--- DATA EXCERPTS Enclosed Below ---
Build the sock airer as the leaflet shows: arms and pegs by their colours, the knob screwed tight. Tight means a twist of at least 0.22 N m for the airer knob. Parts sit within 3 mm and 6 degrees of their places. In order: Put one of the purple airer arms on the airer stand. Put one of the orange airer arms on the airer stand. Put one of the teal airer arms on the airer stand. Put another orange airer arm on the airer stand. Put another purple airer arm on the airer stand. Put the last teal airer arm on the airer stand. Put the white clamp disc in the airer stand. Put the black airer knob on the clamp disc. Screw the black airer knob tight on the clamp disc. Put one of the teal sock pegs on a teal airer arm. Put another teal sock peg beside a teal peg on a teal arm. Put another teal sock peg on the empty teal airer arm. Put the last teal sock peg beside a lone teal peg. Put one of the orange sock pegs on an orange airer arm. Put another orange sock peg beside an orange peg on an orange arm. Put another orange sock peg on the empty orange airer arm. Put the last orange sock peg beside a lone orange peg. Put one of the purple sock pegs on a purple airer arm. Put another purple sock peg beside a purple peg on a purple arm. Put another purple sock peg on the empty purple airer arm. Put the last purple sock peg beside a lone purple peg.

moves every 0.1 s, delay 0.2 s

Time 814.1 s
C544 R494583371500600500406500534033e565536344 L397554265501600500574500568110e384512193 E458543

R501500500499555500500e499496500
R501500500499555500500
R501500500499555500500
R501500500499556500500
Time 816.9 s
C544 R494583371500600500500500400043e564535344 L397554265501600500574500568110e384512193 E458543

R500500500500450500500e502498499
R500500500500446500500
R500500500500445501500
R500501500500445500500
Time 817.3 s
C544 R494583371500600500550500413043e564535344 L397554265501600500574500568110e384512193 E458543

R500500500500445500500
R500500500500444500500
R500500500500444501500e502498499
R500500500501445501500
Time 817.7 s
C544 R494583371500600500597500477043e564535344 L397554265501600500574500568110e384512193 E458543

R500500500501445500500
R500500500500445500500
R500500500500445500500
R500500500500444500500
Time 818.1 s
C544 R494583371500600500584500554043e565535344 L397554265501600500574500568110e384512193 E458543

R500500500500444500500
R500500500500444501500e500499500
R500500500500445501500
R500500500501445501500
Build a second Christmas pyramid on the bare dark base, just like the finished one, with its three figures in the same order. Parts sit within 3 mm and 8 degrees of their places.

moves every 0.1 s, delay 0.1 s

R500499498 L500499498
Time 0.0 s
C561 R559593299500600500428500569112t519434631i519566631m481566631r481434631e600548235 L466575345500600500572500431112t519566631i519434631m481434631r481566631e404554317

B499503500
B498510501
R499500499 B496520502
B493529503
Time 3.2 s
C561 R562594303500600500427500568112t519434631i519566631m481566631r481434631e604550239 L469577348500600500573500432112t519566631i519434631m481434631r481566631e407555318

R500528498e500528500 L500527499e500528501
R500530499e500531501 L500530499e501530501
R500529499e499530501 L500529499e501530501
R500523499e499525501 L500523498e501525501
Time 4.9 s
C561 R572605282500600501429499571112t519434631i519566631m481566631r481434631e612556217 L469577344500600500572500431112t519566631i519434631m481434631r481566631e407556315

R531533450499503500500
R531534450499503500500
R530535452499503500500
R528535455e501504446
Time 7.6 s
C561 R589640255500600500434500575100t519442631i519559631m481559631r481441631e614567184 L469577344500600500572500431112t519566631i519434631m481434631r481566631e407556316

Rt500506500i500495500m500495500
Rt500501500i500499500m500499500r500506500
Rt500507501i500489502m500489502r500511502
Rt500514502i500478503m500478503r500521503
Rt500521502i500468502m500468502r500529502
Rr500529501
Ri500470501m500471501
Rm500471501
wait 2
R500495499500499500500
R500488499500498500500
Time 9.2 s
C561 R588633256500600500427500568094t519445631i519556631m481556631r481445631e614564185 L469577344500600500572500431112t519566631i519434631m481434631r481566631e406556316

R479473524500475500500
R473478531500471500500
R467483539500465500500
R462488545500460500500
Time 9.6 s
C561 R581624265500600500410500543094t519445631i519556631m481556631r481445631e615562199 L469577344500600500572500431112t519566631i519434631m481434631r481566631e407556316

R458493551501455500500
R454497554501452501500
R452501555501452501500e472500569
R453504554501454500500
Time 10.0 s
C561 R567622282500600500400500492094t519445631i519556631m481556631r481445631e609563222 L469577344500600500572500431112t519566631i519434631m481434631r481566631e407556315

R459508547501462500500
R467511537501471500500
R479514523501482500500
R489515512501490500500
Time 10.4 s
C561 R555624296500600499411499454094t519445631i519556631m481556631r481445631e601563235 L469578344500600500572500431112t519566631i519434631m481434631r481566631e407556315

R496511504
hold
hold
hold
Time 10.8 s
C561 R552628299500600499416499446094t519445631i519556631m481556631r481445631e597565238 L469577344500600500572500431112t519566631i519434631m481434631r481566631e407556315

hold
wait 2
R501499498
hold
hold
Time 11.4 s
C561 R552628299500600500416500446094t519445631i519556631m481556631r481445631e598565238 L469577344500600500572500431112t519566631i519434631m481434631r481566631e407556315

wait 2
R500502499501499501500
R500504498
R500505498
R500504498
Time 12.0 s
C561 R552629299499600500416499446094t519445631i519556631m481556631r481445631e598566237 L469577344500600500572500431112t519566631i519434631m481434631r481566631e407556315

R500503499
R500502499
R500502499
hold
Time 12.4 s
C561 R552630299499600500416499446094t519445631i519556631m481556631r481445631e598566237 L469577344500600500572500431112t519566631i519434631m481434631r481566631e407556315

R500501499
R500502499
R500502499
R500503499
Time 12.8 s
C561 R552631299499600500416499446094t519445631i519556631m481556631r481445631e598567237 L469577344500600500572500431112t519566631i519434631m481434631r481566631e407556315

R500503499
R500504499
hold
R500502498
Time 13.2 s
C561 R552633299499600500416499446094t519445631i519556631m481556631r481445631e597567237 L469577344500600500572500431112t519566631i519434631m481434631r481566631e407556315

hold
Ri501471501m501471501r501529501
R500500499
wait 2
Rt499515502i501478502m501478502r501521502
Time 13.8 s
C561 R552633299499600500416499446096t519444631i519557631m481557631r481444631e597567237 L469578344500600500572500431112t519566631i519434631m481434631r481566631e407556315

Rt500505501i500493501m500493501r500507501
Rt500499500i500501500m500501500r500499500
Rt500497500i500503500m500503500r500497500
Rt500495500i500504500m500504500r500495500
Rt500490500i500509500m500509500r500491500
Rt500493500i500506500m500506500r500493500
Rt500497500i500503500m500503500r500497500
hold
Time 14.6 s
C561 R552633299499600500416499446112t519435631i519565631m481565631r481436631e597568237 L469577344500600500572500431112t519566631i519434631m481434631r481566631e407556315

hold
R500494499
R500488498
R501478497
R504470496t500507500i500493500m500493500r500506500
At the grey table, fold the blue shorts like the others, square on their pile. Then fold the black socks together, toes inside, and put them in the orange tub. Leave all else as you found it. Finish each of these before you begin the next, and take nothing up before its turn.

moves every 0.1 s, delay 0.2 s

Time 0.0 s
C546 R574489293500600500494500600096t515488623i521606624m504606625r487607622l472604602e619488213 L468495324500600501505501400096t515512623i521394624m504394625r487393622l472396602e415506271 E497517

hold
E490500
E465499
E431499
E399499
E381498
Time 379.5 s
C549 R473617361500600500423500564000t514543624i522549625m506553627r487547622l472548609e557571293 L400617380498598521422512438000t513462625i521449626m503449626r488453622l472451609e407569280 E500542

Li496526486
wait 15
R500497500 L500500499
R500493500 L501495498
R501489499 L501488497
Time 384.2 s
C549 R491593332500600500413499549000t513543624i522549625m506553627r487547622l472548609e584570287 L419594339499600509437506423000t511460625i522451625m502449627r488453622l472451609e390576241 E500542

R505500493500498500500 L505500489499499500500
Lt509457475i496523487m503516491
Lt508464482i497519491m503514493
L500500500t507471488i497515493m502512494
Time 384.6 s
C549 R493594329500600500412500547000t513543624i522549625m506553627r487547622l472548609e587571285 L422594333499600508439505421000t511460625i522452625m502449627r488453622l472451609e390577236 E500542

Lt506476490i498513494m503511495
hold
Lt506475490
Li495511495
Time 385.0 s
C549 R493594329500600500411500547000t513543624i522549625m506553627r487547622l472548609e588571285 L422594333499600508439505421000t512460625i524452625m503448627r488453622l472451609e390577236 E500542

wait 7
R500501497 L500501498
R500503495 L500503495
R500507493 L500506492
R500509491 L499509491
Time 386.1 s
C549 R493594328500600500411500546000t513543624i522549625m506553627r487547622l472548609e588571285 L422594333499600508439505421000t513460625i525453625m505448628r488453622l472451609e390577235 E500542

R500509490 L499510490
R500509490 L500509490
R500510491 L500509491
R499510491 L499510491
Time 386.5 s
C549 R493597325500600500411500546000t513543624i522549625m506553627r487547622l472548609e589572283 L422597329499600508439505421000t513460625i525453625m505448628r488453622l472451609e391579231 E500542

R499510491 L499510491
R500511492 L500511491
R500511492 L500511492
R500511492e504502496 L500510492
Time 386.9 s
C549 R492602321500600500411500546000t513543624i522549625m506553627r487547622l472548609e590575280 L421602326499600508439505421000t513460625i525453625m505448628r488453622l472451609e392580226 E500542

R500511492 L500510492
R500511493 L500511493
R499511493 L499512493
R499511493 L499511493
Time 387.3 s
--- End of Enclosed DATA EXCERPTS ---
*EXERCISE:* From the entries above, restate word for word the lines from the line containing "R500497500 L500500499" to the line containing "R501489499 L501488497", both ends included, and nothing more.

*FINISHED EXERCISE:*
R500497500 L500500499
R500493500 L501495498
R501489499 L501488497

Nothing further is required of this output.